If there is a gun or other dangerous weapon on scene that poses no threat to anyone, leave it alone. If you are responding to a reported suicide with a self-inflicted gunshot wound and the gun is still in the victim’s hand, the gun is not going to go off on its own. Do not touch it. There is no reason to clear a weapon for “officer safety” if the gun is in the hand or near a deceased individual. If a gun is located in the scene and no one is near it, leave the gun alone. If a gun does pose a threat to officer safety due to multiple people being in the residence, by all means unload the gun. Just make sure you document it.

6. Bigger Is Better

Place crime scene tape around the scene. If the scene is a residence, place tape around the curtilage of the scene. If there is visible evidence in the roadway or outside the immediate curtilage, continue the tape out to secure that area, as well. You can always make the scene smaller, if you determine the size of the scene is unnecessary, but it’s much harder to expand your scene once evidence has potentially been altered or destroyed.

7. Post Officer at the Crime Scene Tape

No one goes into the scene that doesn’t need to.
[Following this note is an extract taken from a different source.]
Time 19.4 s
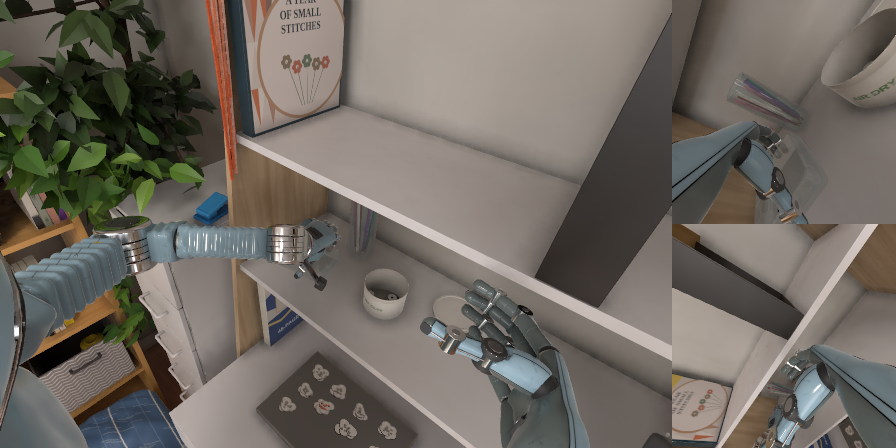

Criminal Investigations Division (CID), the crime scene unit, or state agency (if being used) should be the only ones to enter the scene once it is roped off to avoid contamination or destruction of evidence. If there are a lot of “sightseers” and/or media, create an outer perimeter in addition to the inner perimeter. If it is a large scene, multiple officers may need to be used to keep the scene secure.

8. Note Any Transient Evidence and Document

Transient evidence is evidence that may be easily destroyed or lost if preservation measures are not taken immediately. Transient evidence may be odors at the scene, ice in a glass, blood on a portion outside that may be destroyed if it’s raining or about to rain, etc. First responding officers should try to note these things once the scene is secured. The officer can photograph the item before it’s destroyed or lost or cover the evidence, so it doesn’t get rained on. Ice in a glass may melt by the time investigators or the crime scene unit get into the scene. The ice may be probative to the investigation. Blood outside may indicate the suspect was injured. If it’s about to rain, that evidence could be lost. It you can put a tarp or tent over it, that may assist with preserving it. If you have a way to collect the blood, go ahead and collect it to preserve the evidence. It is very important to try to obtain photographs of this evidence, so investigators and crime scene personnel know where and in what condition the evidence was in when you arrived.

9. Do Not Introduce Anything to The Crime Scene Unnecessarily

Do not make yourself at home in the crime scene. Don’t bring your coffee into the scene and sit down on the furniture. Don’t use any phones in the scene that don’t belong to you. Don’t use the bathroom in the scene. Don’t eat or drink anything from the scene. Don’t smoke or spit in the scene. If you want to smoke go outside the crime scene tape, but do not throw your cigarette butts on the ground. If you chew tobacco, don’t spit in the scene or anywhere in the general area of the scene —use a spit bottle. Do not worry about marking evidence unless there’s the potential the evidence may be altered or destroyed without doing so.

10. Contact the Coroner or Medical Examiner

If the victim is deceased and not being transported to the hospital, the coroner or medical examiner will have to pronounce the victim deceased. Make sure they are contacted and enroute to the scene.